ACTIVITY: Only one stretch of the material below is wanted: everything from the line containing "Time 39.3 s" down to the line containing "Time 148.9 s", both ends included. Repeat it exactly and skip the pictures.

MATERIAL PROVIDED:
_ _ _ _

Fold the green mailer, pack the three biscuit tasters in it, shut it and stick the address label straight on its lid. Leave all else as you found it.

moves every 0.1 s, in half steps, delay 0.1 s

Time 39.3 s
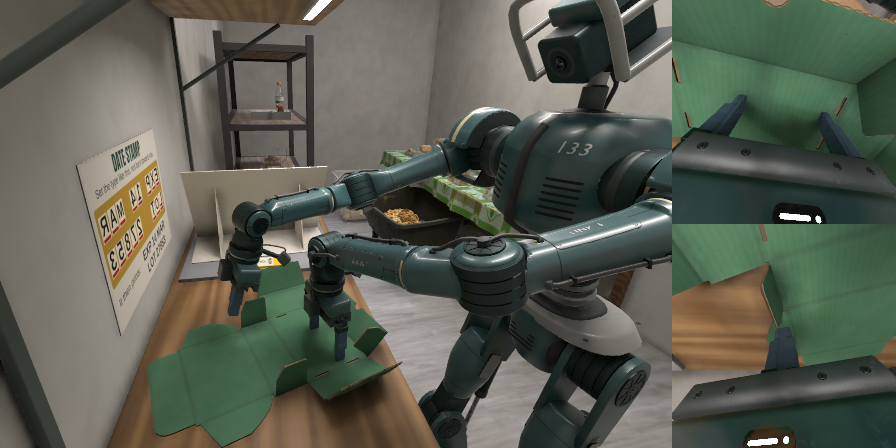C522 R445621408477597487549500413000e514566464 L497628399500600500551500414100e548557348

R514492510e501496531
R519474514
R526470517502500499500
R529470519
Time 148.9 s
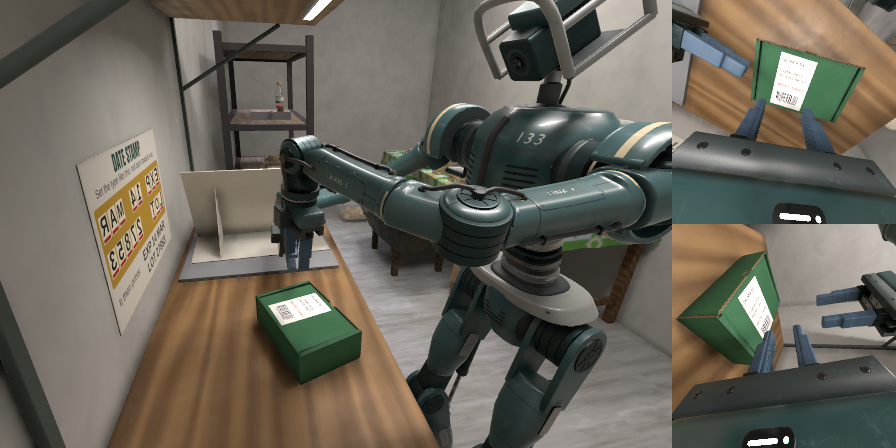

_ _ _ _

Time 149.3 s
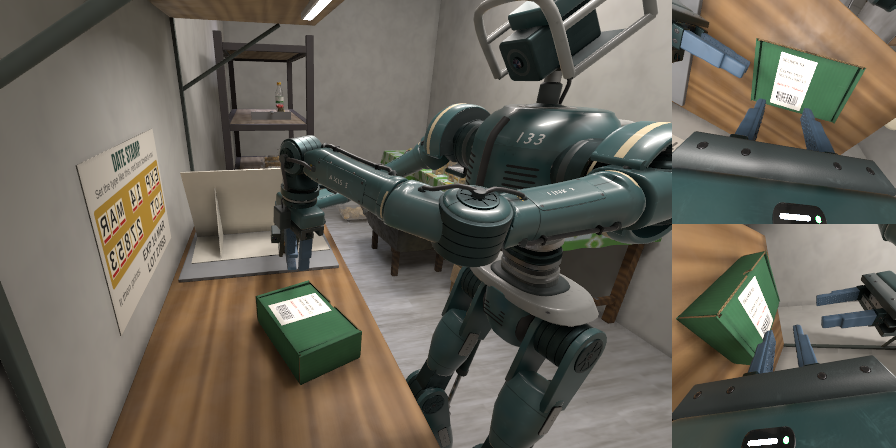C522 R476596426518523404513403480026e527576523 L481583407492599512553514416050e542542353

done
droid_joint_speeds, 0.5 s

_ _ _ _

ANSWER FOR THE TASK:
Time 39.3 s
C522 R445621408477597487549500413000e514566464 L497628399500600500551500414100e548557348

R514492510e501496531
R519474514
R526470517502500499500
R529470519
Time 148.9 s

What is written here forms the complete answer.